Clean beauty is now a $1 billion business. Just ask Beautycounter
There’s a lot of money to be made in nontoxic makeup.
Beautycounter, the startup known for its clean formulations, just hit unicorn status. The startup received an undisclosed investment from the Carlyle Group, raising its valuation to $1 billion. The investment gives the firm a majority stake in Beautycounter and is designed to fuel the company’s growth, including an expansion beyond North America. But it’s also a testament to how mainstream—and lucrative—the clean beauty sector has become.
Gregg Renfrew launched the brand in 2013 intending to “counter” the norms of the beauty industry, particularly with regard to product safety. She built an in-house R&D team, challenging them to develop skincare and beauty products free of more than 1,800 ingredients that are either known to cause harm or are questionable.

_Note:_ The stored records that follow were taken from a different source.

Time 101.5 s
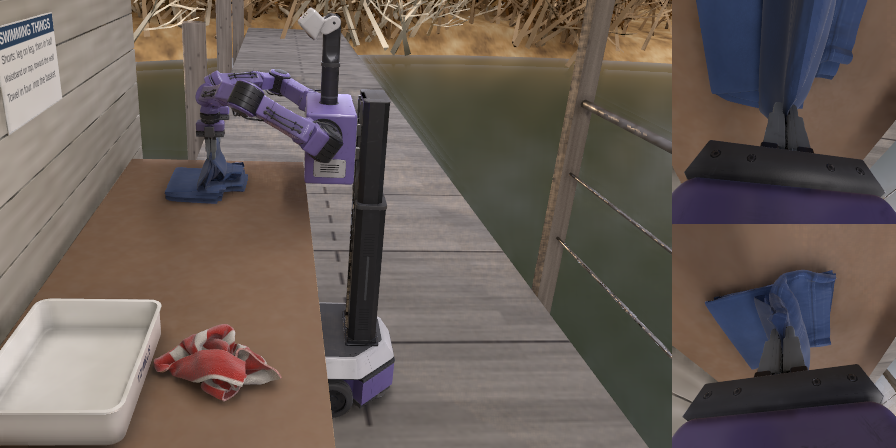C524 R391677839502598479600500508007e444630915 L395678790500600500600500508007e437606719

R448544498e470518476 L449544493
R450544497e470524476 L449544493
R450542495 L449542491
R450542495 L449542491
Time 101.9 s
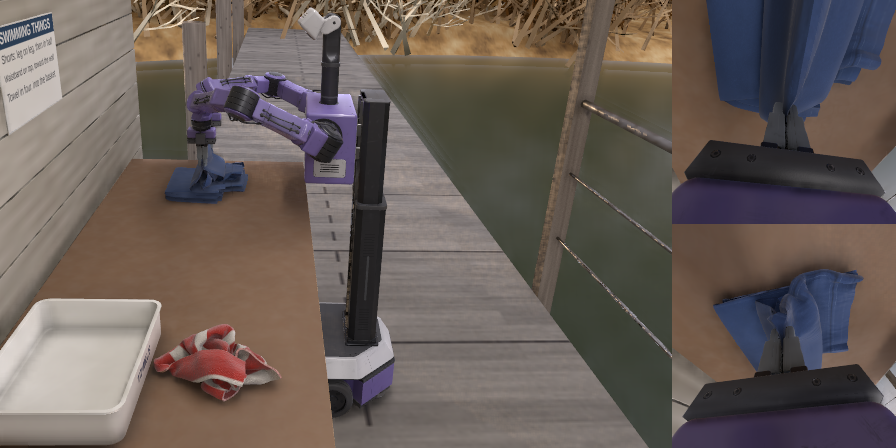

Before the Carlyle Group’s investment, Beautycounter had last been valued at $400 million in 2018, according to The Wall Street Journal, with investments from firms such as TPG Growth. The Carlyle Group will buy out the stakes of these investors. Beautycounter does not disclose its revenues, but a firm that analyzes direct-selling businesses estimates that the company generated $341 million in revenue in 2020.
While there have always been beauty companies that used natural or nontoxic ingredients, these brands tended to be niche and to target health-conscious consumers. Beautycounter is among a wave of clean beauty brands—including True Botanicals, Tata Harper, and Versed—that are trying to attract mainstream consumers. Today, retailers such as Credo and Follain focus specifically on curating these clean brands, and Sephora now has a subsection devoted to clean brands.
With Beautycounter, Renfrew wanted to build a large, global empire that would rival conglomerates such as L’Oréal and Estée Lauder. With the influx of cash from Carlyle Group, Renfrew is one step closer. “The goal was always to build a beauty brand that transforms the beauty industry at large,” Renfrew says. “There was never one specific plan to fuel our growth, but we believe that Carlyle is the perfect partner for where we are.”
The Carlyle Group, which manages $246 billion in assets, is known for investing in consumer brands including Supreme and sneaker brand Golden Goose, which made big exits when they were acquired. Beautycounter’s leadership team will continue to run the day-to-day operations at the company, but they will have access to the Carlyle Group’s retail and digital experts, which have helped brands develop a global digital presence.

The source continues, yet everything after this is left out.